На мох перед глазами упал окровавленный кусочек металла. Как там говорится про «мал золотник да дорог», только сильно наоборот?
– Шушяс-шушяс, – Буян чпокнул пробкой, но против предположений не плеснул алкоголем в рану, а смочил край полотняного бинта и обтер кровь вокруг горящей огнем выбоины в моем организме.
Самочувствие мое стремительно улучшалось: браслет прекратил свое непонятное воздействие на руку, камень продолжал светлеть прямо на глазах. Боль ушла на задворки сознания, где оказалась на правах бедной родственницы – вроде терпимое беспокойство, а хрен ты ее выгонишь, поселилась на несколько следующих дней. Шепот Буяна доносился сквозь набившуюся в уши вату. Измученный болью и пережитыми ужасами разум пал легкой добычей нового пьянящего состояния. Но с действием алкоголя сравнивать это ощущение было примитивным кощунством. Я плыл на волнах чистоты и радости. Я воспарил над действительностью с удивительной силой. И тело, и разум, и душа мгновенно настроились утолять жажду жизни.

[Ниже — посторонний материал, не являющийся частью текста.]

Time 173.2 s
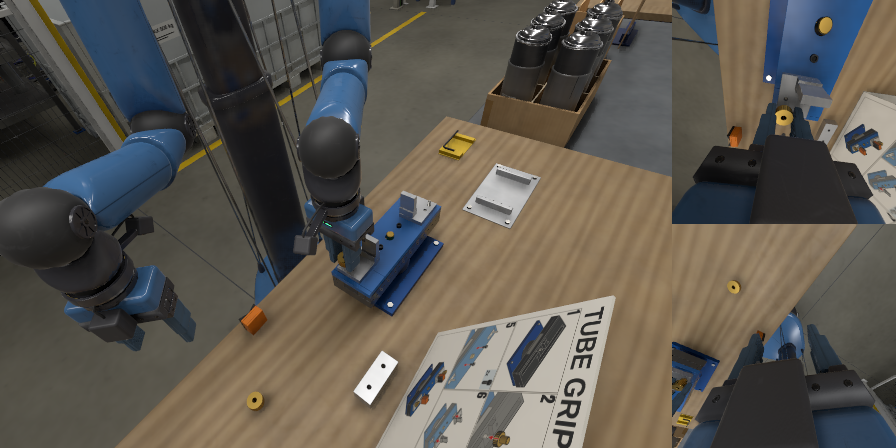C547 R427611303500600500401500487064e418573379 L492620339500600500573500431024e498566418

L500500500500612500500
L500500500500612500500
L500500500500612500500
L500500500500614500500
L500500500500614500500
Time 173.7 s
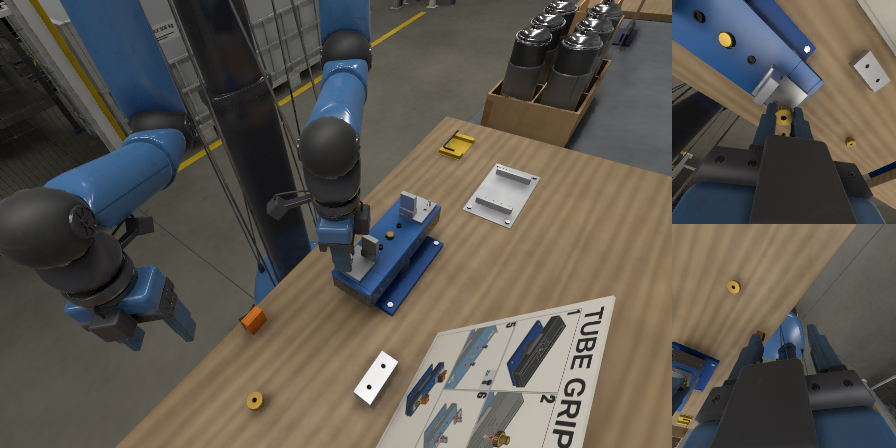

– Хватит, нельзя много брать! – оборвал мою медитацию Буян, отняв мои конечности от прохладной шершавой коры. Пока я радовался жизни, напитываясь жизненными силами мощного и мудрого дерева, мой товарищ закончил обработку раны и заклеил ее пластырем.
– Идти нам надо. Молчун их недолго задержит. – Буян вытер и поместил в ножны «свинорез» приличных размеров. Это им он пулю из меня доставал?
Несмотря на пережитое единение с деревом, ноги в коленях вдруг потеряли силу, а тело одолел озноб – то ли от приличной кровопотери, то ли от вида испачканных моей собственной кровью орудий убийства. Все ж права та медсестричка, слабый мы народ, мужики, плохо вид крови переносим. Собственной. Потому как месячные нам с ней никогда грешить не мешали.
Вновь не туда помчали скакуны моих мыслей шальных. Вон Буяну строго параллельно, что своя кровь, что чужая, которой его суконный кафтан заляпан сверх меры. Нож в руках держал, как профи, и выражение лица при том сохранял невинное: мол, людей, бывает, им режу, но хлебушек чаще. Пули иногда из попаданцев достаю. Работа у меня такая, ваше благородие.